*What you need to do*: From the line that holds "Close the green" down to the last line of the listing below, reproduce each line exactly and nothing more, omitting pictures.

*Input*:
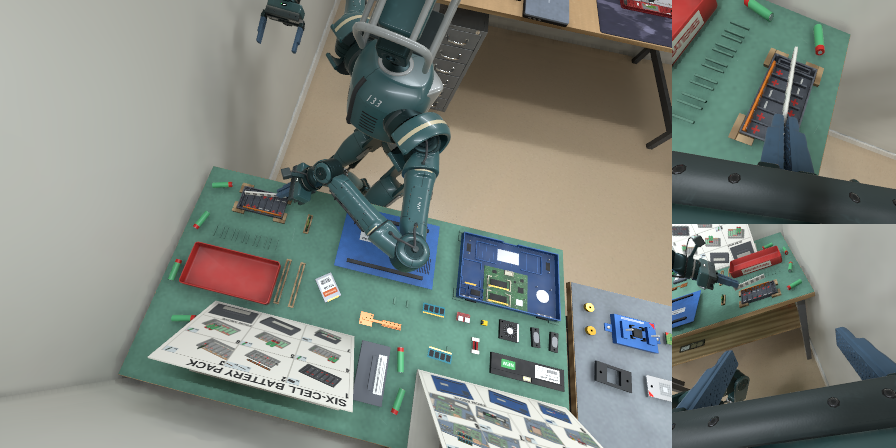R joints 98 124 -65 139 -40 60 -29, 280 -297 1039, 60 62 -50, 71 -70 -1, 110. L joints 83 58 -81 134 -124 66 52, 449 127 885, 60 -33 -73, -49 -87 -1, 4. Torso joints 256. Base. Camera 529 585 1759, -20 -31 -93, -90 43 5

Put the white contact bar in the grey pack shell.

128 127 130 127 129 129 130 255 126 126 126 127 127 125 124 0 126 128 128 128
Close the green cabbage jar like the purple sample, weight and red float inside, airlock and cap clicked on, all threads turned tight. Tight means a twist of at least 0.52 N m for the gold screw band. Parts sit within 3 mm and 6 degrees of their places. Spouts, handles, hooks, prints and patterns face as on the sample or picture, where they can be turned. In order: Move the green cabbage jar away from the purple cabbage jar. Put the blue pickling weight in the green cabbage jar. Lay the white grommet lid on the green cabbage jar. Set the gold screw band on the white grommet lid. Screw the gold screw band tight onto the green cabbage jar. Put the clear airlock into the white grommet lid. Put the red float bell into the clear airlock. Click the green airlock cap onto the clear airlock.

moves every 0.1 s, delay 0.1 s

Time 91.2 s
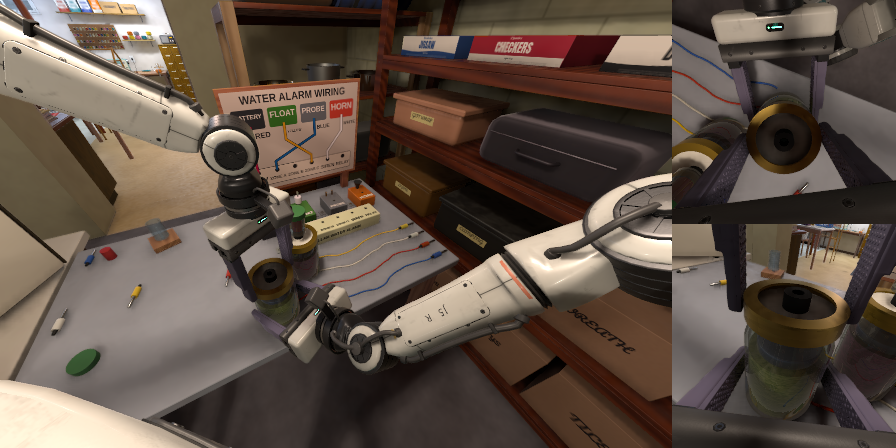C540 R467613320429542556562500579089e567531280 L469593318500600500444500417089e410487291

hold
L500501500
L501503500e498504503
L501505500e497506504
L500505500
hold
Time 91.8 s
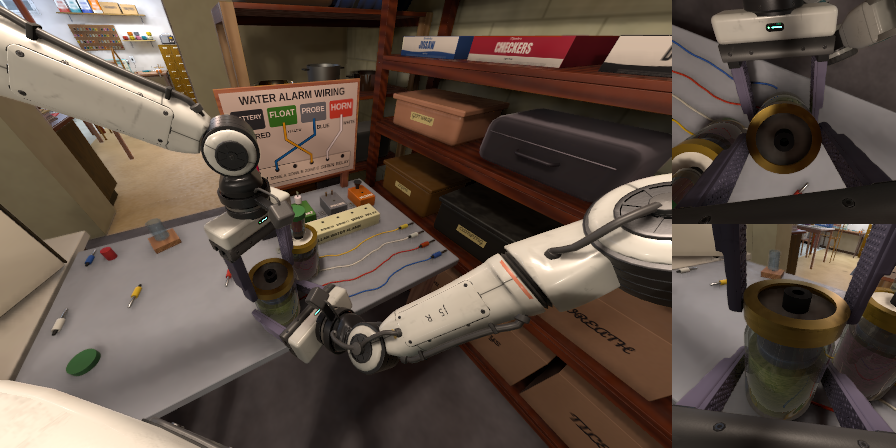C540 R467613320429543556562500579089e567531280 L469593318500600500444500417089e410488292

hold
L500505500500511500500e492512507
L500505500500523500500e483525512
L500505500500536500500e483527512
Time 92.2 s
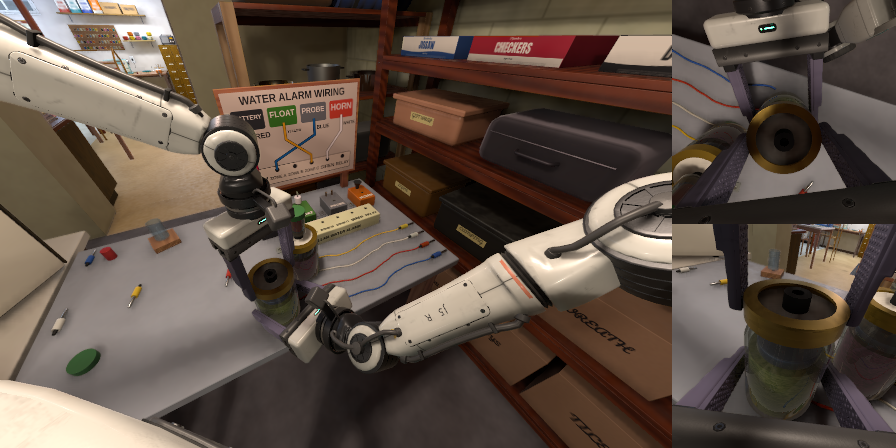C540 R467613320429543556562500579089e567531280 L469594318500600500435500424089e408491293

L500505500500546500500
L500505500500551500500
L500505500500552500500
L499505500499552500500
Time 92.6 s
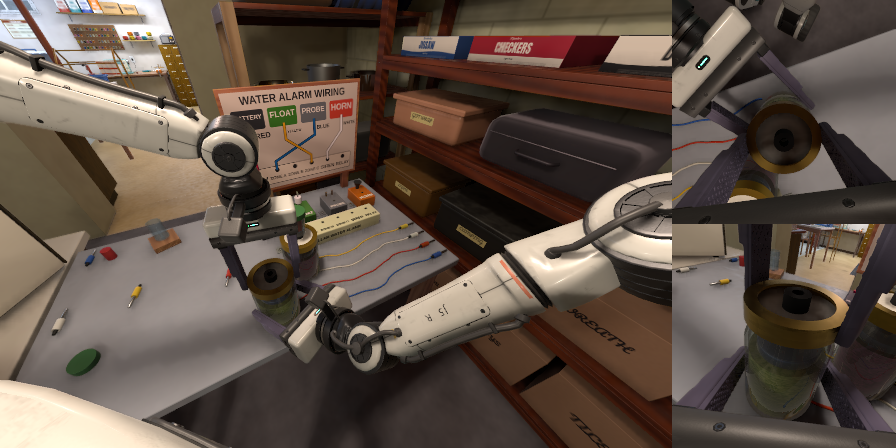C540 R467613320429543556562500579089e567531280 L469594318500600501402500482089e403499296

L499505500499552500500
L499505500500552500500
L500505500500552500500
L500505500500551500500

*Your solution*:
Close the green cabbage jar like the purple sample, weight and red float inside, airlock and cap clicked on, all threads turned tight. Tight means a twist of at least 0.52 N m for the gold screw band. Parts sit within 3 mm and 6 degrees of their places. Spouts, handles, hooks, prints and patterns face as on the sample or picture, where they can be turned. In order: Move the green cabbage jar away from the purple cabbage jar. Put the blue pickling weight in the green cabbage jar. Lay the white grommet lid on the green cabbage jar. Set the gold screw band on the white grommet lid. Screw the gold screw band tight onto the green cabbage jar. Put the clear airlock into the white grommet lid. Put the red float bell into the clear airlock. Click the green airlock cap onto the clear airlock.

moves every 0.1 s, delay 0.1 s

Time 91.2 s
C540 R467613320429542556562500579089e567531280 L469593318500600500444500417089e410487291

hold
L500501500
L501503500e498504503
L501505500e497506504
L500505500
hold
Time 91.8 s
C540 R467613320429543556562500579089e567531280 L469593318500600500444500417089e410488292

hold
L500505500500511500500e492512507
L500505500500523500500e483525512
L500505500500536500500e483527512
Time 92.2 s
C540 R467613320429543556562500579089e567531280 L469594318500600500435500424089e408491293

L500505500500546500500
L500505500500551500500
L500505500500552500500
L499505500499552500500
Time 92.6 s
C540 R467613320429543556562500579089e567531280 L469594318500600501402500482089e403499296

L499505500499552500500
L499505500500552500500
L500505500500552500500
L500505500500551500500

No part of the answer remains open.